Интервью

Необходимо менять всю парадигму уже сложившегося образования

2011·Российская газета

Мы живем в изменяющемся стремительном мире, который перенес «шок от настоящего». Профессии у людей меняются с огромной частотой. Те студенты, которые сегодня учатся на бакалавра и получают знания бакалавра в технических, подчеркиваю, вузах, на третьем, четвертом курсе сталкиваются с тем, что к пятому-шестому курсу обнаруживают: то, чему их учили, уже изменилось. О том, что такое «школа неопределенности» и почему в нынешнем виде ЕГЭ обречен, ведущий Дискуссионного клуба «РГ» беседует с директором Федерального института развития образования, заведующим кафедрой психологии личности МГУ Александром Асмоловым.

Шестаков: Ежегодно сдача единого госэкзамена вызывает многочисленные скандалы. Вот и в этом году: то ответы на вопросы оказались выложены в Интернете, то в ряде регионов существовала практика «подмены» выпускников, когда вместо них экзамены сдавали нанятые за деньги люди. Согласны ли вы с тем, что этот уровень диагностирования знаний морально устарел?

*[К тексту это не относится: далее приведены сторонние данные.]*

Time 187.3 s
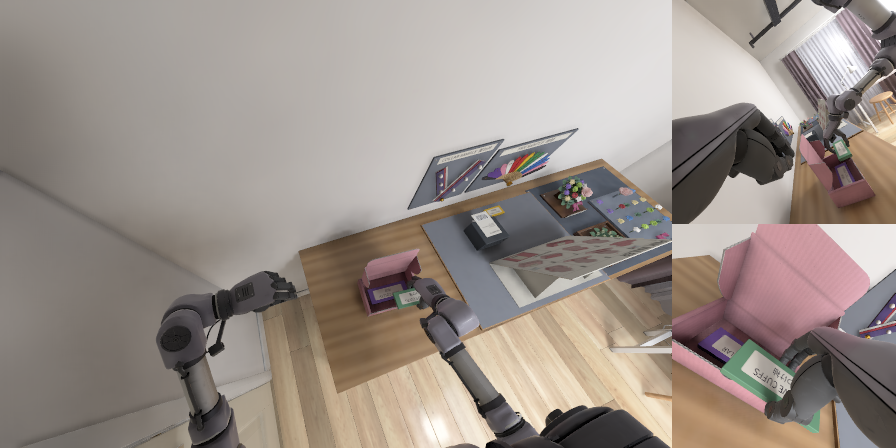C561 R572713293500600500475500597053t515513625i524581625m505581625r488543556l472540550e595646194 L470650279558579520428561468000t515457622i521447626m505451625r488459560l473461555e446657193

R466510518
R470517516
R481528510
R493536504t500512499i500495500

Александр Асмолов: Категорически не могу с этим согласиться. Негативная реакция на единый госэкзамен — это реакция не на образовательную, а на социальную инновацию. Когда людей диагносцируют, они невольно начинают защищаться. Я как психолог это знаю хорошо. У нас существует даже такая профессиональная шутка. Когда человек представляется, что он психолог, его тут же спрашивают: раз вы психолог, расскажите, а кто я такой и о чем сейчас думаю? У единого государственного экзамена огромное количество минусов. Среди этих минусов вещи, связанные с натаскиваем, дрессурой, часто некорректно сформулированными ответами. С единым госэкзаменом, по знаменитой формуле Виктора Степановича Черномырдина: хотели как лучше, а получилось, как всегда. Хотели создать относительно независимую от школы диагностику качества знаний. Но сделали систему, которая часто сводится к вопросам, нацеленным на зубрежку, воспроизводство полученных знаний и ничего более. Считать единый экзамен главным виновником того, что в России улучшается или снижается уровень знаний — это смешная вещь. Проблема заключается совершенно в другом. Ситуация заключается в том, что сегодня в России идет раскачка мотивации к знаниям. Сегодня эта мотивация многими не расценивается как ресурс личностного и профессионального развития. Такая постановка вопроса приводит к тому, что учащиеся рассуждают так: лишь бы сдать экзамен, неважно, школьный экзамен или какой-то другой. А затем на карьеру все равно начнет работать система телефонного права,  система широкого протекционизма.

От автора:

Так в России было, есть и будет. В связи с этим я вспоминаю замечательное высказывание Салтыкова-Щедрина: «И приснилось мне, что я заснул, и проснулся я в России через сто лет, и что я вижу? Пьют и воруют». Это же относится к любым сложным ситуациям, где мы пытаемся быстро поставить скоропалительный диагноз. В том числе к образованию.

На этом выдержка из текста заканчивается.